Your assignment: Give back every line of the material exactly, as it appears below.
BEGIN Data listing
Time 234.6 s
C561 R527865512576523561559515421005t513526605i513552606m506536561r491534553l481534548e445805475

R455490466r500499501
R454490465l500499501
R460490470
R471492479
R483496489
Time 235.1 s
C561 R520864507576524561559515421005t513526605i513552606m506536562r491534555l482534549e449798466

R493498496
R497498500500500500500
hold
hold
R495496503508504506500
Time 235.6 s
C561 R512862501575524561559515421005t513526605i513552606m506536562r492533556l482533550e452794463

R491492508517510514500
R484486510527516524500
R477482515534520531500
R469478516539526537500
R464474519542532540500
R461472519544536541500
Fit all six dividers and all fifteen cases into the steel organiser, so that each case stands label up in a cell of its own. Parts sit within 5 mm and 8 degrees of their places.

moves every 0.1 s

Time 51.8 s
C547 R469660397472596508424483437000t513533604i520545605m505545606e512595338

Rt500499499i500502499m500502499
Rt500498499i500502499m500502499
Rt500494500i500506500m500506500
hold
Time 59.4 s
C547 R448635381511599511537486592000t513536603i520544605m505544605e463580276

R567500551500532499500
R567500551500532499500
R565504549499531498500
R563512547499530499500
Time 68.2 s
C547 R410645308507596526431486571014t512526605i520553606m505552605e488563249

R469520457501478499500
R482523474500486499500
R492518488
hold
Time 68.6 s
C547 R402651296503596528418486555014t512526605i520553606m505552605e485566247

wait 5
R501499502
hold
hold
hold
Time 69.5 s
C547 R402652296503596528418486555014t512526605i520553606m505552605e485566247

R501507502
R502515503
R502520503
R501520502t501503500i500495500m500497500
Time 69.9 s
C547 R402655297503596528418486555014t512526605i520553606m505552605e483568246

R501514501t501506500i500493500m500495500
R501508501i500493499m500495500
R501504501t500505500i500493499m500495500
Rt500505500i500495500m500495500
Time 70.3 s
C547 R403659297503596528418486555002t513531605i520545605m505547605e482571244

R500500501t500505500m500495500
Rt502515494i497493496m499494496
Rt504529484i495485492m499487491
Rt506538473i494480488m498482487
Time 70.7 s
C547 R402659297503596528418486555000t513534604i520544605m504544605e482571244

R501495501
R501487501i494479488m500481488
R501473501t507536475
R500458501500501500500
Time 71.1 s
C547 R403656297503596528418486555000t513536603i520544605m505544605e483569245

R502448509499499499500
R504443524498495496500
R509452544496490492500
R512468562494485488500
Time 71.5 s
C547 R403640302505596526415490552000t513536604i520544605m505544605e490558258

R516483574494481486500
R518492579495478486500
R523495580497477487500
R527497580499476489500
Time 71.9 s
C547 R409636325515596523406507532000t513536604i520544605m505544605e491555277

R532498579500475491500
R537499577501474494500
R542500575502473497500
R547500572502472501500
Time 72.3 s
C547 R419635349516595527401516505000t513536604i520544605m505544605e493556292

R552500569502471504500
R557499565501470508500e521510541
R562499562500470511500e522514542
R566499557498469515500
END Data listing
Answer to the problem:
Time 234.6 s
C561 R527865512576523561559515421005t513526605i513552606m506536561r491534553l481534548e445805475

R455490466r500499501
R454490465l500499501
R460490470
R471492479
R483496489
Time 235.1 s
C561 R520864507576524561559515421005t513526605i513552606m506536562r491534555l482534549e449798466

R493498496
R497498500500500500500
hold
hold
R495496503508504506500
Time 235.6 s
C561 R512862501575524561559515421005t513526605i513552606m506536562r492533556l482533550e452794463

R491492508517510514500
R484486510527516524500
R477482515534520531500
R469478516539526537500
R464474519542532540500
R461472519544536541500
Fit all six dividers and all fifteen cases into the steel organiser, so that each case stands label up in a cell of its own. Parts sit within 5 mm and 8 degrees of their places.

moves every 0.1 s

Time 51.8 s
C547 R469660397472596508424483437000t513533604i520545605m505545606e512595338

Rt500499499i500502499m500502499
Rt500498499i500502499m500502499
Rt500494500i500506500m500506500
hold
Time 59.4 s
C547 R448635381511599511537486592000t513536603i520544605m505544605e463580276

R567500551500532499500
R567500551500532499500
R565504549499531498500
R563512547499530499500
Time 68.2 s
C547 R410645308507596526431486571014t512526605i520553606m505552605e488563249

R469520457501478499500
R482523474500486499500
R492518488
hold
Time 68.6 s
C547 R402651296503596528418486555014t512526605i520553606m505552605e485566247

wait 5
R501499502
hold
hold
hold
Time 69.5 s
C547 R402652296503596528418486555014t512526605i520553606m505552605e485566247

R501507502
R502515503
R502520503
R501520502t501503500i500495500m500497500
Time 69.9 s
C547 R402655297503596528418486555014t512526605i520553606m505552605e483568246

R501514501t501506500i500493500m500495500
R501508501i500493499m500495500
R501504501t500505500i500493499m500495500
Rt500505500i500495500m500495500
Time 70.3 s
C547 R403659297503596528418486555002t513531605i520545605m505547605e482571244

R500500501t500505500m500495500
Rt502515494i497493496m499494496
Rt504529484i495485492m499487491
Rt506538473i494480488m498482487
Time 70.7 s
C547 R402659297503596528418486555000t513534604i520544605m504544605e482571244

R501495501
R501487501i494479488m500481488
R501473501t507536475
R500458501500501500500
Time 71.1 s
C547 R403656297503596528418486555000t513536603i520544605m505544605e483569245

R502448509499499499500
R504443524498495496500
R509452544496490492500
R512468562494485488500
Time 71.5 s
C547 R403640302505596526415490552000t513536604i520544605m505544605e490558258

R516483574494481486500
R518492579495478486500
R523495580497477487500
R527497580499476489500
Time 71.9 s
C547 R409636325515596523406507532000t513536604i520544605m505544605e491555277

R532498579500475491500
R537499577501474494500
R542500575502473497500
R547500572502472501500
Time 72.3 s
C547 R419635349516595527401516505000t513536604i520544605m505544605e493556292

R552500569502471504500
R557499565501470508500e521510541
R562499562500470511500e522514542
R566499557498469515500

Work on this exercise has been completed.